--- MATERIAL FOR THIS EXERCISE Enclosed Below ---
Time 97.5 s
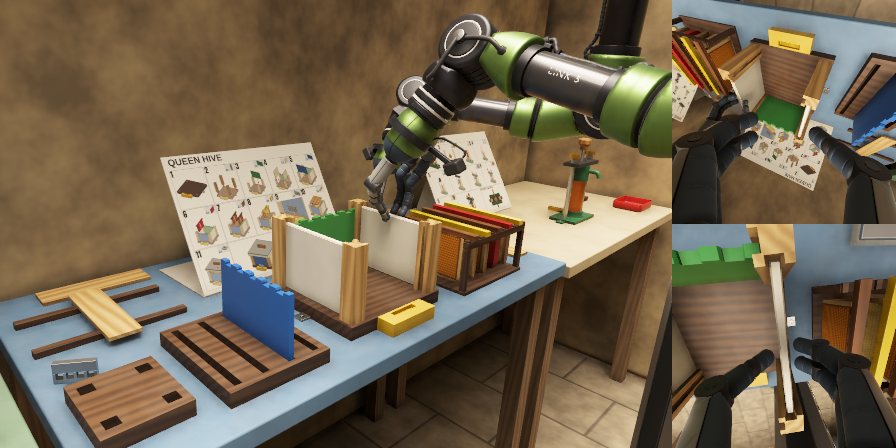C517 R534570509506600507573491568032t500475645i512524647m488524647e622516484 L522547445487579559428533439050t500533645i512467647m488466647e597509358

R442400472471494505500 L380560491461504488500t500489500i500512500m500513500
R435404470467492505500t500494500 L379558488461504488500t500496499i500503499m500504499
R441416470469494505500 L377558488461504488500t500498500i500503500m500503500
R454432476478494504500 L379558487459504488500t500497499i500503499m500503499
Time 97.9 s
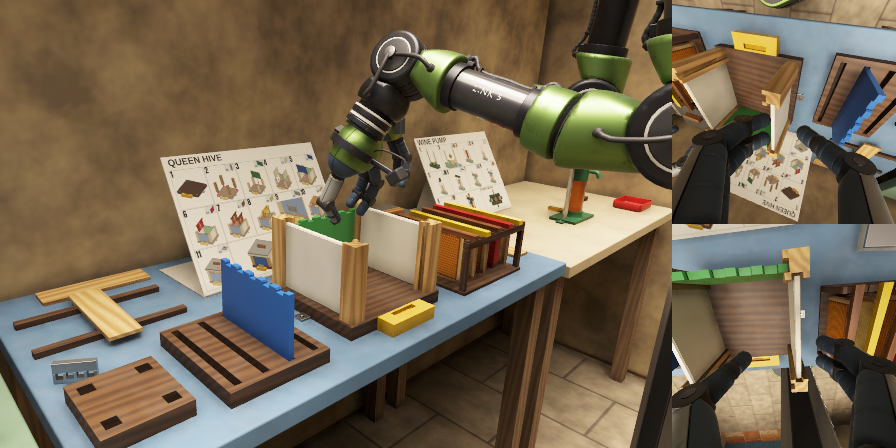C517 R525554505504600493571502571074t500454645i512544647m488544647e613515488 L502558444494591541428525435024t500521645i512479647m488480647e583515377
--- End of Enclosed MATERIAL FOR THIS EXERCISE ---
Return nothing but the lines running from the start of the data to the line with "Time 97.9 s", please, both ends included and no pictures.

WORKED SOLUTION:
Time 97.5 s
C517 R534570509506600507573491568032t500475645i512524647m488524647e622516484 L522547445487579559428533439050t500533645i512467647m488466647e597509358

R442400472471494505500 L380560491461504488500t500489500i500512500m500513500
R435404470467492505500t500494500 L379558488461504488500t500496499i500503499m500504499
R441416470469494505500 L377558488461504488500t500498500i500503500m500503500
R454432476478494504500 L379558487459504488500t500497499i500503499m500503499
Time 97.9 s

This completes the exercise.